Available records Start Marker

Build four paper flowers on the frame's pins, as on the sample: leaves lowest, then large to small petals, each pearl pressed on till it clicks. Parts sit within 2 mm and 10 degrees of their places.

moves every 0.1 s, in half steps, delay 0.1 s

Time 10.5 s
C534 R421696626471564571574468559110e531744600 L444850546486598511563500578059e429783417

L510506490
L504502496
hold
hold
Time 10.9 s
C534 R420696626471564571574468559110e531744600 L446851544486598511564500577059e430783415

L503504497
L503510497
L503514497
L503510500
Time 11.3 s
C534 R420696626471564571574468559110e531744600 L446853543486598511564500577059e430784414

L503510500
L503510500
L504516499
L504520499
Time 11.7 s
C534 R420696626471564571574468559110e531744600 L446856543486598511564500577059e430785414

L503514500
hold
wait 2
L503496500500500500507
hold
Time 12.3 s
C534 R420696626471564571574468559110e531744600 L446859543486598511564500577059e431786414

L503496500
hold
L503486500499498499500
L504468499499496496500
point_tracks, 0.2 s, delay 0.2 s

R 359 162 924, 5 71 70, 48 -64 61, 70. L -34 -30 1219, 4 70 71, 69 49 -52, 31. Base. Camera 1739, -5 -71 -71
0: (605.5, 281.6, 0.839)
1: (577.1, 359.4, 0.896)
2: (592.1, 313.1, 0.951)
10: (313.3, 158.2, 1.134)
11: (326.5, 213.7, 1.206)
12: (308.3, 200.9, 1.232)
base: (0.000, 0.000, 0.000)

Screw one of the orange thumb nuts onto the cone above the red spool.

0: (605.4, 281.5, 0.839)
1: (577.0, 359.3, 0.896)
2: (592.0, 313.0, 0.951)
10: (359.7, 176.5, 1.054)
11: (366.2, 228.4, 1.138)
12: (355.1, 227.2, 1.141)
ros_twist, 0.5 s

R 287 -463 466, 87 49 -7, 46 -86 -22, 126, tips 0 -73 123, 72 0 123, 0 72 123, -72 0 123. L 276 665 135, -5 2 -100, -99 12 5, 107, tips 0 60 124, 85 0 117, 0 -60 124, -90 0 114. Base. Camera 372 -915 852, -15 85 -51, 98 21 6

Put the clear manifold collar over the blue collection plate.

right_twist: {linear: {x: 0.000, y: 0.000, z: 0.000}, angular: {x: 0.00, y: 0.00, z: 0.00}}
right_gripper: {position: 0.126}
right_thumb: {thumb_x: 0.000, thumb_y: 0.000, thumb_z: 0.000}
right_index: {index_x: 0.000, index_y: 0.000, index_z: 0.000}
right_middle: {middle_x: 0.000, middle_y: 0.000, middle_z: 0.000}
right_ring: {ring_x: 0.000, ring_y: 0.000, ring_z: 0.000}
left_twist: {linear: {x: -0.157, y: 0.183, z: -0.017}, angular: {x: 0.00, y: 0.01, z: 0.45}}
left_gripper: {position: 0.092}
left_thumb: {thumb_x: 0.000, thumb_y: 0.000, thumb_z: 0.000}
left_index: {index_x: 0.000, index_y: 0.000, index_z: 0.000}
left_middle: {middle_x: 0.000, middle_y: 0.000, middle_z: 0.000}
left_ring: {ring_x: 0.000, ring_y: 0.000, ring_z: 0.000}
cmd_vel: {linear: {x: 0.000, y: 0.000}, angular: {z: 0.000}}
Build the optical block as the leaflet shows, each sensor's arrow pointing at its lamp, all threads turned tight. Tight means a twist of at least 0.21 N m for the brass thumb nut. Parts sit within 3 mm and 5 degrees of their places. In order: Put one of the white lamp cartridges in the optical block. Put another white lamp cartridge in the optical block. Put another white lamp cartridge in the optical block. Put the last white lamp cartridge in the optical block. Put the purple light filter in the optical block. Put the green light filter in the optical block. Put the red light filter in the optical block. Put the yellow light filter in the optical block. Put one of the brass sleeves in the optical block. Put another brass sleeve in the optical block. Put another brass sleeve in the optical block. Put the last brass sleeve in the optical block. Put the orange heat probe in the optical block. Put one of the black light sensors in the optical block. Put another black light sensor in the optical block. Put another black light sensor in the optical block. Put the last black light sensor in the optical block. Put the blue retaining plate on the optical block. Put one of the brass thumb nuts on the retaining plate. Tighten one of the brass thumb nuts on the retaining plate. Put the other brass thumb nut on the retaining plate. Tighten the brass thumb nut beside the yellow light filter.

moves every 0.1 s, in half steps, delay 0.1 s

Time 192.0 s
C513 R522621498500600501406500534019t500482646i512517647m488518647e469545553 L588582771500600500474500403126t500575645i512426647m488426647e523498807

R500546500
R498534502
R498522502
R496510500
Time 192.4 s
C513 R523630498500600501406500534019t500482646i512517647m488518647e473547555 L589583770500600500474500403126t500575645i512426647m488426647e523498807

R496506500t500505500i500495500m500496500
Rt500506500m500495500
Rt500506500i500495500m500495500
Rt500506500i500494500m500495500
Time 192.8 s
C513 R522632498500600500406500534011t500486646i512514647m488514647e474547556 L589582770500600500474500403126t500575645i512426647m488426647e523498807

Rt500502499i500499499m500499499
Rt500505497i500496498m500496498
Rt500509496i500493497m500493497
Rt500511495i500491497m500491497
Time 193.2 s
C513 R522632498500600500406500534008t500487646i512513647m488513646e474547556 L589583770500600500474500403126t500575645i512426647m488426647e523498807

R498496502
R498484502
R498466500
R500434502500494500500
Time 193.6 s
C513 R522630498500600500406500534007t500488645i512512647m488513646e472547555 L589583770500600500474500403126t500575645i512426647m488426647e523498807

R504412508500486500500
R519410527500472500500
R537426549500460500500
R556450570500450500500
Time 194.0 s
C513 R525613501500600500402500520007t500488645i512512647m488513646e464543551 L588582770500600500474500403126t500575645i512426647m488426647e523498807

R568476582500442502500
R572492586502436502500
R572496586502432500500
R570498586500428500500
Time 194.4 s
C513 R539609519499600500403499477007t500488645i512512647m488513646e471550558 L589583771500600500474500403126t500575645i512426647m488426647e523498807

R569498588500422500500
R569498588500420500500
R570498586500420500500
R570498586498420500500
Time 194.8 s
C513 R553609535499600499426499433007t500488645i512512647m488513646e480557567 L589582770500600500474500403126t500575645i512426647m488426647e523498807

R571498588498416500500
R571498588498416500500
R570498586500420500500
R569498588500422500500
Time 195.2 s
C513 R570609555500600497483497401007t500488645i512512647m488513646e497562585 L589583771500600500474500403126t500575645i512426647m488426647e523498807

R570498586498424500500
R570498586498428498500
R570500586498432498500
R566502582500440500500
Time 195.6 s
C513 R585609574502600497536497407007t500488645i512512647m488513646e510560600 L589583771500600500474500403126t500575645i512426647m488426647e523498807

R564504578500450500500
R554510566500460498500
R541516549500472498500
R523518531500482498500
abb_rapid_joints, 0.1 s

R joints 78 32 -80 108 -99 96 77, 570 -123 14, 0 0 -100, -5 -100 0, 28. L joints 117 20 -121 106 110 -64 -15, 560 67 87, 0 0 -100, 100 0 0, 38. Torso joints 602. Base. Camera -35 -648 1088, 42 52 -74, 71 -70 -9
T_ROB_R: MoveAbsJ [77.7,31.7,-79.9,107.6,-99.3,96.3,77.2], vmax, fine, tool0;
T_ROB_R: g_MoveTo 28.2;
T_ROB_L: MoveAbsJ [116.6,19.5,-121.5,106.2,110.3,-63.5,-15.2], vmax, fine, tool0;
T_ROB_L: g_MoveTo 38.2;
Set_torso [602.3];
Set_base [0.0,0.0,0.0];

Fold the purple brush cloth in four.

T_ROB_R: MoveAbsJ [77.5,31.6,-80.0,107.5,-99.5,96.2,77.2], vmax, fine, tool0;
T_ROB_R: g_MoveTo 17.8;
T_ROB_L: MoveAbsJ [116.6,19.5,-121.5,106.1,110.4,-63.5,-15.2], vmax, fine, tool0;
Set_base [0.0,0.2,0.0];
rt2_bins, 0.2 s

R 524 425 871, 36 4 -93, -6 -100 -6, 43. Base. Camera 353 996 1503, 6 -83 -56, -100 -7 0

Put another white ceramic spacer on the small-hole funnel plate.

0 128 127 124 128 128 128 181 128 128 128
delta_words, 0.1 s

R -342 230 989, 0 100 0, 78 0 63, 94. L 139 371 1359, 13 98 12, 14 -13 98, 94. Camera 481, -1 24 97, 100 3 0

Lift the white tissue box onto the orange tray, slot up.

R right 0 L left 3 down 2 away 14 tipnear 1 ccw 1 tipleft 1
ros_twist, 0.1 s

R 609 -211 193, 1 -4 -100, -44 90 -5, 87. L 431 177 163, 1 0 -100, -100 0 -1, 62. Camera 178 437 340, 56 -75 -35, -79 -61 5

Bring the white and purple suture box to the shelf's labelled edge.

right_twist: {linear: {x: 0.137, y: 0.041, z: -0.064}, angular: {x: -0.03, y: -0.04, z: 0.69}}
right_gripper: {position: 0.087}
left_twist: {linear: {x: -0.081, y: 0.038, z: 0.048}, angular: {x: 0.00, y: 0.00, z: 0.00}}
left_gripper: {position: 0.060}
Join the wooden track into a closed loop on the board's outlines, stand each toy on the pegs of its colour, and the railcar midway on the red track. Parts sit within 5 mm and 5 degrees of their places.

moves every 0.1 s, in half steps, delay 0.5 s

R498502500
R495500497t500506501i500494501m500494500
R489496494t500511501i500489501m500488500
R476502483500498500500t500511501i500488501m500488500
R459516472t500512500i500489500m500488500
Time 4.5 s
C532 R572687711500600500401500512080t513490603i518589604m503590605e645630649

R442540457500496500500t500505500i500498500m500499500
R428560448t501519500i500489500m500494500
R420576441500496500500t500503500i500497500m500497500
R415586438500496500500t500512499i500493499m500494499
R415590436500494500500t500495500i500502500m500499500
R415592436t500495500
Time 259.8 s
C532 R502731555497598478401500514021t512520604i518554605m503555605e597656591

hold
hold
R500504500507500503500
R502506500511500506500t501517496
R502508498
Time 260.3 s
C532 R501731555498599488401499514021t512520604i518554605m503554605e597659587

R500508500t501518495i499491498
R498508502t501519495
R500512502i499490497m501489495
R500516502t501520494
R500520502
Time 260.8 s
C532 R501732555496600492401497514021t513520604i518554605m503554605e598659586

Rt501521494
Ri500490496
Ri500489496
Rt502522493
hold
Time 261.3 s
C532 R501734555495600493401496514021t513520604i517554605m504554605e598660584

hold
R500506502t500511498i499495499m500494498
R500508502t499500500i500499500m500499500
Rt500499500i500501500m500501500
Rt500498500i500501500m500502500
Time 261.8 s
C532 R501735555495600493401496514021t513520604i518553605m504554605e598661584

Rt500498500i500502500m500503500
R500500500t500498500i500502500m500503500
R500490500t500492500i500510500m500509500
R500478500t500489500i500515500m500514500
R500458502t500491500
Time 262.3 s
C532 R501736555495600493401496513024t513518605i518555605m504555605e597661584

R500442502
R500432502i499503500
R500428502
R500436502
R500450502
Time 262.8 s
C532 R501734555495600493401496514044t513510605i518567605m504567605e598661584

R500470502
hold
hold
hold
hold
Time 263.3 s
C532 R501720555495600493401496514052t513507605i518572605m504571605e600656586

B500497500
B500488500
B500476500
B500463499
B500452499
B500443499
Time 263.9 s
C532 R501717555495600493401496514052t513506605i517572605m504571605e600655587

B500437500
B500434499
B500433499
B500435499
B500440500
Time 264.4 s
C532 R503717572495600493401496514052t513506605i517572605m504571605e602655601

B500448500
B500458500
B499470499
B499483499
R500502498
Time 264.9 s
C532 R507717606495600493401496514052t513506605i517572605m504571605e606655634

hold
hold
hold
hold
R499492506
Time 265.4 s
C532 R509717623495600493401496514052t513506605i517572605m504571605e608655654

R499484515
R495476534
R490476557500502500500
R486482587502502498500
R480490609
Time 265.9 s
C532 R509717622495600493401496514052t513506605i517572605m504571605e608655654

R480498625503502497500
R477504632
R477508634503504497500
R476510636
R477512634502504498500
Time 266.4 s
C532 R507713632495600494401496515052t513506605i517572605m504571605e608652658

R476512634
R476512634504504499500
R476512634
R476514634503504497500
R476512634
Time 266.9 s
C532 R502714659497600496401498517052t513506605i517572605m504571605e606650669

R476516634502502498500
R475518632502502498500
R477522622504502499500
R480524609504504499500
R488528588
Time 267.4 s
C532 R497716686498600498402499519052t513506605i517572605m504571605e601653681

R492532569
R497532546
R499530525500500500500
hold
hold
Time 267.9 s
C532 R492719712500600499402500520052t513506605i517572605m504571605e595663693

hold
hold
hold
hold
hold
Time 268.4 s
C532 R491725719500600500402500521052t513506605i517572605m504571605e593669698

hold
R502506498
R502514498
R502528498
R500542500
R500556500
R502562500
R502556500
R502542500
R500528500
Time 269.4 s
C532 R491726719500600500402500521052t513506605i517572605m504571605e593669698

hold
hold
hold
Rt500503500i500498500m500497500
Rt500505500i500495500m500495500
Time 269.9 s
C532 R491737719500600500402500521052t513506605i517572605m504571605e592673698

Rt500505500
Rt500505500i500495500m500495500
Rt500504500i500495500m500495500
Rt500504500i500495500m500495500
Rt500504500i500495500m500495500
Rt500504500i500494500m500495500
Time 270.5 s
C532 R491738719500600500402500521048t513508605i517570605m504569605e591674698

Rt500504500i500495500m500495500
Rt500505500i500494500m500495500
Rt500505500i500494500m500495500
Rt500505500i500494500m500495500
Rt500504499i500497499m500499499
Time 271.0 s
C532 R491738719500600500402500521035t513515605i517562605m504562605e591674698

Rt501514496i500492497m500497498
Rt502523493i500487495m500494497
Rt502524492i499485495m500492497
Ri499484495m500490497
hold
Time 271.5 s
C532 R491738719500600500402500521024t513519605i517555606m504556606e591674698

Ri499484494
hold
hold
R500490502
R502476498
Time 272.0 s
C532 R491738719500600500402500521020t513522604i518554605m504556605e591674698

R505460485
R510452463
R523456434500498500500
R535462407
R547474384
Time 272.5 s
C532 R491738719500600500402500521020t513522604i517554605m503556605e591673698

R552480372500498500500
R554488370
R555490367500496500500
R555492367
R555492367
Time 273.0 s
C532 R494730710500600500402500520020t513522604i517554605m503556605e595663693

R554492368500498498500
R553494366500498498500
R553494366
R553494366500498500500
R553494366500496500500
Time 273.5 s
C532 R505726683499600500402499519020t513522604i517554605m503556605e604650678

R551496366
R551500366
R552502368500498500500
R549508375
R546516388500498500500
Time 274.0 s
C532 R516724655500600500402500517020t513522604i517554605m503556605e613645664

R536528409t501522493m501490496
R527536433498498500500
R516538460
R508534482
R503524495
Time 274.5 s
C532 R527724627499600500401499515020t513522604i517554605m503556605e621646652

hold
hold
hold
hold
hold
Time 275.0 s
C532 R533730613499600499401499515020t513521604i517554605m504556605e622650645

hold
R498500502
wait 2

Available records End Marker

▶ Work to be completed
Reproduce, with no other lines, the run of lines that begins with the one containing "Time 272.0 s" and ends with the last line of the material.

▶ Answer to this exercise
Time 272.0 s
C532 R491738719500600500402500521020t513522604i518554605m504556605e591674698

R505460485
R510452463
R523456434500498500500
R535462407
R547474384
Time 272.5 s
C532 R491738719500600500402500521020t513522604i517554605m503556605e591673698

R552480372500498500500
R554488370
R555490367500496500500
R555492367
R555492367
Time 273.0 s
C532 R494730710500600500402500520020t513522604i517554605m503556605e595663693

R554492368500498498500
R553494366500498498500
R553494366
R553494366500498500500
R553494366500496500500
Time 273.5 s
C532 R505726683499600500402499519020t513522604i517554605m503556605e604650678

R551496366
R551500366
R552502368500498500500
R549508375
R546516388500498500500
Time 274.0 s
C532 R516724655500600500402500517020t513522604i517554605m503556605e613645664

R536528409t501522493m501490496
R527536433498498500500
R516538460
R508534482
R503524495
Time 274.5 s
C532 R527724627499600500401499515020t513522604i517554605m503556605e621646652

hold
hold
hold
hold
hold
Time 275.0 s
C532 R533730613499600499401499515020t513521604i517554605m504556605e622650645

hold
R498500502
wait 2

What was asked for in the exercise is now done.